First Nations Development Institute (First Nations) has received a $100,000 grant through the Aetna Foundation’s Cultivating Healthy Communities program to conduct a new project titled “Bridging Native Producers to Retail Outlets in Native Communities.” The project aims to increase availability of healthy and fresh foods, particularly those from local Native producers, at retail outlets in three Native American communities. The project runs through March 2019.
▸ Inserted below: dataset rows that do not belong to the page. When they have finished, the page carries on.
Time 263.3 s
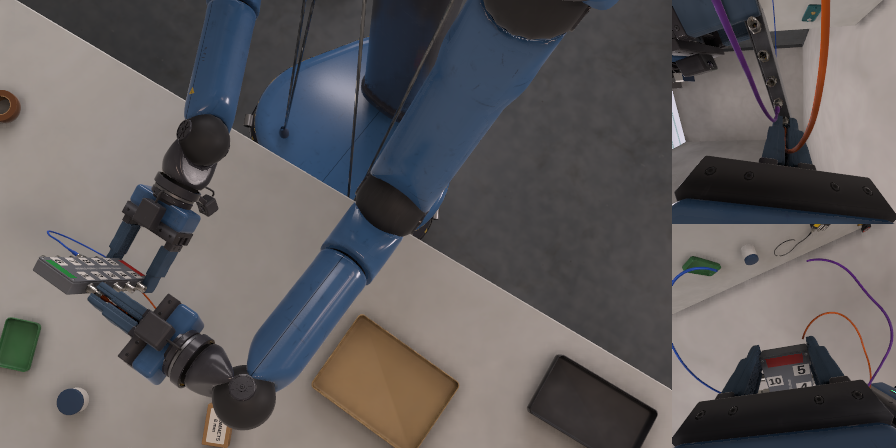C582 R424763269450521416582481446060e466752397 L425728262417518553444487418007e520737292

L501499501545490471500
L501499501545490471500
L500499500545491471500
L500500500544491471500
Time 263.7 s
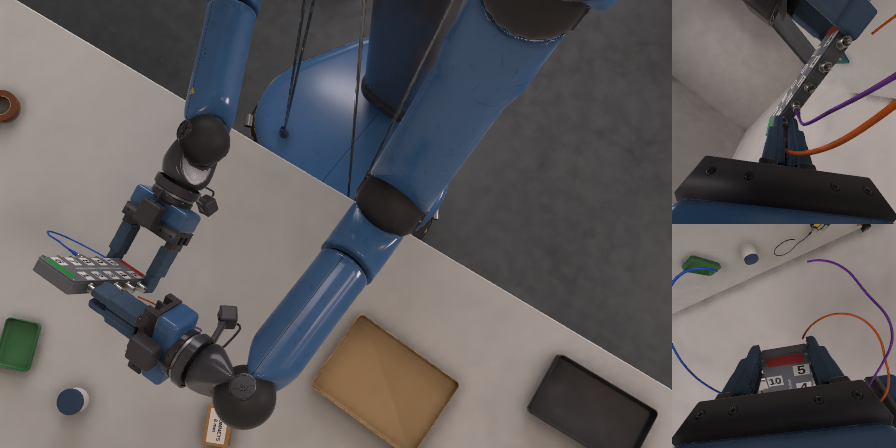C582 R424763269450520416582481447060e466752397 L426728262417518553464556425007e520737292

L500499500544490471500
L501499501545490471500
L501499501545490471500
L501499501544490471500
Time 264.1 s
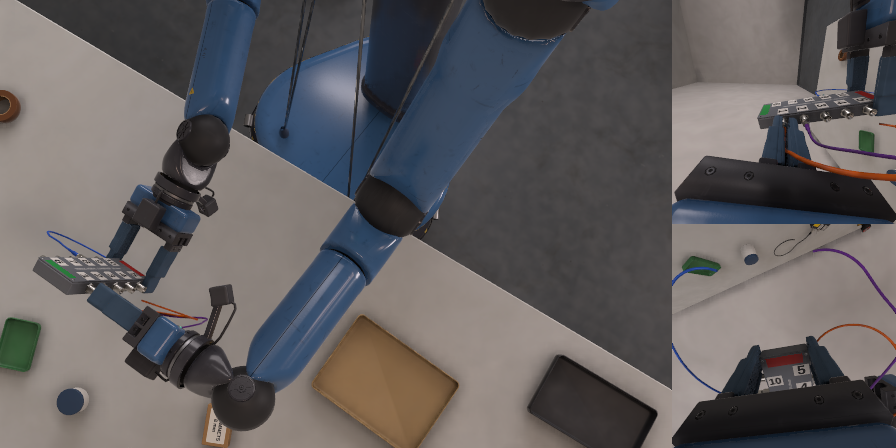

The Cultivating Healthy Communities program awarded over $2 million in grants to 25 nonprofit organizations in 14 states to advance the Aetna Foundation’s mission to improve health at the local level. Grantees are working on projects that will address social determinants of health such as improving access to healthy foods, promoting biking and physical activity, and reducing exposure to air and water contaminants. The grantees were chosen based on the strength of their strategies to improve the health of their communities in at least one of five domains: healthy behaviors, community safety, built environment, social/economic factors, and environmental exposures.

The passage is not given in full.